Study on process and parameter optimization of selective laser sintering of PF-coated Al2O3 composite
摘要
Porous alumina ceramics have irreplaceable application potential in the refractory and thermal insulation materials industry owing to their excellent high-temperature resistance and thermal insulation properties. However, traditional preparation methods generally suffer from limitations such as low molding accuracy and poor process controllability, failing to meet the industry’s demand for high-performance porous ceramics. As a flexible additive manufacturing technology, selective laser sintering (SLS) provides a novel pathway for the precision fabrication of porous ceramics. This study aims to efficiently prepare porous alumina ceramics via SLS. Using alumina (Al₂O₃) powder as the ceramic matrix and phenolic resin (PF) as the binder, PF-coated Al₂O₃ composite powder was prepared by the thermal coating method. Subsequently, SLS process parameters were systematically optimized via single-factor experiments combined with response surface methodology (RSM), yielding porous alumina precursors with excellent dimensional accuracy and density. Finally, the target porous ceramics were obtained by high-temperature sintering. The results show that the optimal SLS parameters are: laser power 24 W, scanning speed 1744 mm/s, scanning spacing 0.125 mm, and layer thickness 0.15 mm.
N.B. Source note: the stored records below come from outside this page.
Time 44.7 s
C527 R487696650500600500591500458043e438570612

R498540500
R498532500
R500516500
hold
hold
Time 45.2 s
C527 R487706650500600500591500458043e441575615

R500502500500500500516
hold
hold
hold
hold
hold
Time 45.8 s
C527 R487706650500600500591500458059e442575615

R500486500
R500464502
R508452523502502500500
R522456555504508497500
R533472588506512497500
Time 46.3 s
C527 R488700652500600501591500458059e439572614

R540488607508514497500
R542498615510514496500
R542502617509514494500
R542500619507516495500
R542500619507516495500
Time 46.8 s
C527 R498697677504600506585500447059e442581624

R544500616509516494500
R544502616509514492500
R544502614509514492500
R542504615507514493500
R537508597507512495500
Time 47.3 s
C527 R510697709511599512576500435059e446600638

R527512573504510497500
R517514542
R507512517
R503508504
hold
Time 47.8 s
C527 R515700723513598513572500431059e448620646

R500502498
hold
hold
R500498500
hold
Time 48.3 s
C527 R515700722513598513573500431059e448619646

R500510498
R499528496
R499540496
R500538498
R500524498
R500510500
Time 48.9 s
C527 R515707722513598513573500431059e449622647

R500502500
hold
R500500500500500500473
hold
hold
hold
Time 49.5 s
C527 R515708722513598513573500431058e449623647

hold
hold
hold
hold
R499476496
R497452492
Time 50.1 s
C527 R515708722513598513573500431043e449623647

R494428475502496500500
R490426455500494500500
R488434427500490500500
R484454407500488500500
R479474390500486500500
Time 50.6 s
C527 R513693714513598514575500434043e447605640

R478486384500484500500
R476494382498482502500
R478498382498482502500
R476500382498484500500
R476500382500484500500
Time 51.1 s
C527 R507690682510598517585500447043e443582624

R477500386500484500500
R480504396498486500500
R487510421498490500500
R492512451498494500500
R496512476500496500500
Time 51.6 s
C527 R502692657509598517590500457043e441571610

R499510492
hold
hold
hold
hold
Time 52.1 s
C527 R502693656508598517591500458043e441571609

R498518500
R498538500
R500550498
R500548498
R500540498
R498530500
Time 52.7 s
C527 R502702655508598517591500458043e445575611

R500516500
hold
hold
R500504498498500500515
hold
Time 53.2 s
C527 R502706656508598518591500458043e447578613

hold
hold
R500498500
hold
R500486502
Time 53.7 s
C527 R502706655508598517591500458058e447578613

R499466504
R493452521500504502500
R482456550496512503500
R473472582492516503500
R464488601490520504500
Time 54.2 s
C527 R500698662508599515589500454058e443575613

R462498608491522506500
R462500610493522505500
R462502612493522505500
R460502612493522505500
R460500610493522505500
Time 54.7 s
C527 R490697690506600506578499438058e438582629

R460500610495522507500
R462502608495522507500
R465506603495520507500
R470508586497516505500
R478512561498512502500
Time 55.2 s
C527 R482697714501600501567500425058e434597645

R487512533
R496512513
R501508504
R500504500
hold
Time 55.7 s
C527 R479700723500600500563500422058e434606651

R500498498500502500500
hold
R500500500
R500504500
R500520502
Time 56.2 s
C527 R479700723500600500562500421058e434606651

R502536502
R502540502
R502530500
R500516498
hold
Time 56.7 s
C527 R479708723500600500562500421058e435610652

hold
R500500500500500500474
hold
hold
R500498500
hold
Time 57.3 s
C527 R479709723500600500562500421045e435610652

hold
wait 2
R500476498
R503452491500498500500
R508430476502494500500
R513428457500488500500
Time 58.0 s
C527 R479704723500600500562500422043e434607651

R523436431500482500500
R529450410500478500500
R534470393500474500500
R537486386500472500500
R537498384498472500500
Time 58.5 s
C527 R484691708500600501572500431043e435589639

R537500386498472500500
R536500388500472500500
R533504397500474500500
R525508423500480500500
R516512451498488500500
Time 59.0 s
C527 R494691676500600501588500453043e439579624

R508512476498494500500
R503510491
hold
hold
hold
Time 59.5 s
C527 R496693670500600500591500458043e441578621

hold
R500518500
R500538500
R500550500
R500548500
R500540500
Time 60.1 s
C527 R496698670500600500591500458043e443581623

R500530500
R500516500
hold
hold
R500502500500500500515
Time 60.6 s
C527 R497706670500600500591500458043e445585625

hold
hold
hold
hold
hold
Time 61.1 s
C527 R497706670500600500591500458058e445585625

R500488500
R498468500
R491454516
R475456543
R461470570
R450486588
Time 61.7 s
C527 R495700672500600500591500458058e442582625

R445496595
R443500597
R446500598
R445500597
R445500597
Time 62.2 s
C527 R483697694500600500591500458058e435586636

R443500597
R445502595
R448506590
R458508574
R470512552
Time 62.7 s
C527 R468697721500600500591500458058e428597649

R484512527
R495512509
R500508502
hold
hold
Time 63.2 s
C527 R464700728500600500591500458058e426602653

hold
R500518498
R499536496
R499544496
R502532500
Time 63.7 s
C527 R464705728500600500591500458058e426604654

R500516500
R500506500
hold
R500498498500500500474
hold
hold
Under these parameters, the precursor has a density of 1.79 g/cm3, with dimensional accuracies of 99.23%, 98.80%, and 93.17% along the X, Y, and Z directions, respectively. After sintering at 1550 °C, mercury intrusion porosimetry (MIP) characterization showed the porous alumina ceramics have a porosity of 55.7% and an average pore size of 28.85 μm. This study proposes a novel strategy for fabricating high-precision porous ceramic materials for applications in the refractory industry.